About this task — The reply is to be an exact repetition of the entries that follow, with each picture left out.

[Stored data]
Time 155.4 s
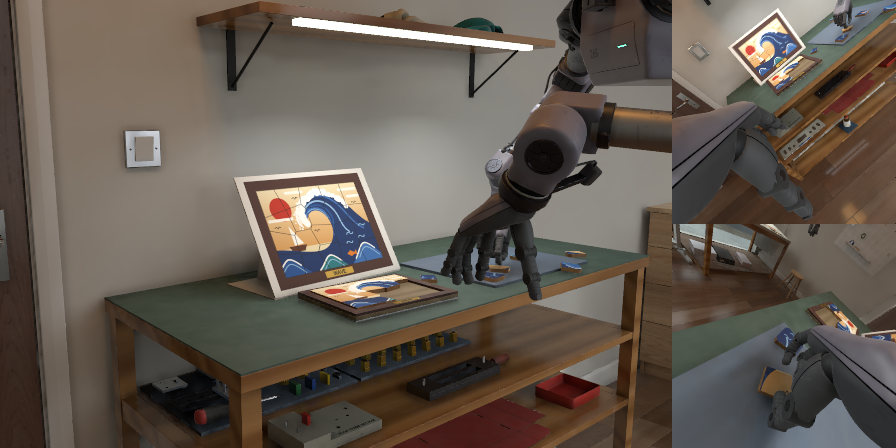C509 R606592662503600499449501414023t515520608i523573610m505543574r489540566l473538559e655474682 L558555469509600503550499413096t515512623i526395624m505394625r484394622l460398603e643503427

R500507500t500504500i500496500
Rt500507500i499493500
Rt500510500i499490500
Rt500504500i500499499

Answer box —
Time 155.4 s
C509 R606592662503600499449501414023t515520608i523573610m505543574r489540566l473538559e655474682 L558555469509600503550499413096t515512623i526395624m505394625r484394622l460398603e643503427

R500507500t500504500i500496500
Rt500507500i499493500
Rt500510500i499490500
Rt500504500i500499499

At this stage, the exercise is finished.